A questão dos e-readers também é muito diferente aqui. A quantidade de Kindles exportados pela Amazon para o Brasil pode até já ser numericamente significativa, mas é ridícula comparada à quantidade de e-readers vendidos nos EUA. O boom dos tablets (principalmente do iPad) não significa necessariamente que essas traquitanas sejam usadas principalmente como e-readers. Isso não aconteceu nos EUA nem vai acontecer aqui.
A Amazon poderia tentar usar as vantagens fiscais oferecidas pelo governo para montar e fabricar Kindles no Brasil, diminuindo o preço e aumentando a sua base de leitores. Não se sabe se fizeram gestões nesse sentido.
Por sua vez, as editoras e as livrarias que estão vendendo conteúdo digital estão, até o momento, preferindo o formato e-pub, e não o formato proprietário do Kindle. Isso não é um problema muito significativo, pois o livro já digitalizado pode ser facilmente “transplantado” para os diferentes formatos e ao uso de diferentes sistemas de gerenciamento de direitos autorais (DRM).
Nessas condições, veremos como prosseguem as tratativas da Amazon com as editoras brasileiras.
Caro Felipe Lindoso,
Corro o risco de chover no molhado ao afirmar aqui, sem receio de recorrer a chavão, que o blog O Xis do Problema representa uma preciosa oportunidade de informação e comunicação sobre o comportamento do mercado editoral – o que inclui a produção literária, razão de ser do mercado, que envolte também a ganância de certas editoras e distribuidoras de livros.
Mesmo que a rede de comunicação disponha de outros instrumentos de informação e expressão editorial, a sua mais recente iniciativa, este blog, oferece no mínimo um diferencial importante: a experiência do empreendedor como autor, editor e gestor.
A tentativa da Amazon em formar dumping (conclusão sua com a qual concordo) confirma que a vigilância sobre o mercado nunca é demais – é preciso estar atento e forte, como cantávamos na juventude.
Como não disponho da mesma formação editorial que você, corro aqui mais um risco, o de ser ingênuo, e pergunto como funciona o “agenciamento” editorial de que fala o blog; e o que pode esperar um país como “convidado de honra” de uma promoção na área – seria um convite a patrocinar o evento?
Enfim, a minha disposição é a de investigar o X do problema.
Receba cumprimentos de minha parte e votos de êxito no mais recente empreendimento.
AC Scartezini
Scarta,
Obrigado pelo comentário. Alguns desses pontos que você levanta – Frankfurt inclusive – serão objeto de reflexões mais adiante.
O modelo de “agenciamento”, como estão chamando lá nos EUA, é parecido com o do “preço fixo” do editor.

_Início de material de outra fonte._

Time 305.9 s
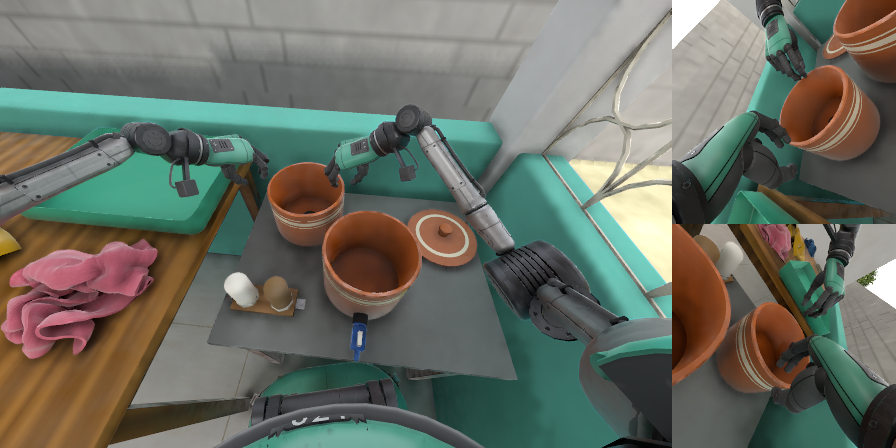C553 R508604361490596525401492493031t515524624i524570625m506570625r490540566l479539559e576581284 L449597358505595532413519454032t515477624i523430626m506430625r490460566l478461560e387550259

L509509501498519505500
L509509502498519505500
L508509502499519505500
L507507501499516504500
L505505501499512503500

No caso, o editor fixa o preço do livro digital e paga à Amazon o desconto negociado. No esquema anterior a Amazon comprava com o desconto que tinha como distribuidor, mas se reservava o direito dela mesma fixar o preço, mesmo que nessa operação resultasse um preço ao consumidor final menor que o que ela tinha pago à editora. Ainda é usado com editoras menores, mas está sendo progressivamente abandonado. Na verdade a Amazon usou essa forma de dumping quando tinha praticamente um monopólio dos e-books e queria promover o seu e-reader, o Kindle.
Obrigado pelo esclarecimento sobre o agenciamento, Felipe; e o que deve esperar o convidado de honra de uma feira de livro, pedido de patrocínio?
Scarta
Scarta
Isso será o tema de vários posts. Aguarde.
Quando o governo brasileiro e mais escolas/universidades aderirem aos e-readers e tablets, o mercado de livros entrará numa nova fase. Falta pouco, caminhamos para esse novo cenário e essa mudança é totalmente previsível, só não vê quem não quer. Um país de leitores, mas sem e-readers, assim começa uma nova história.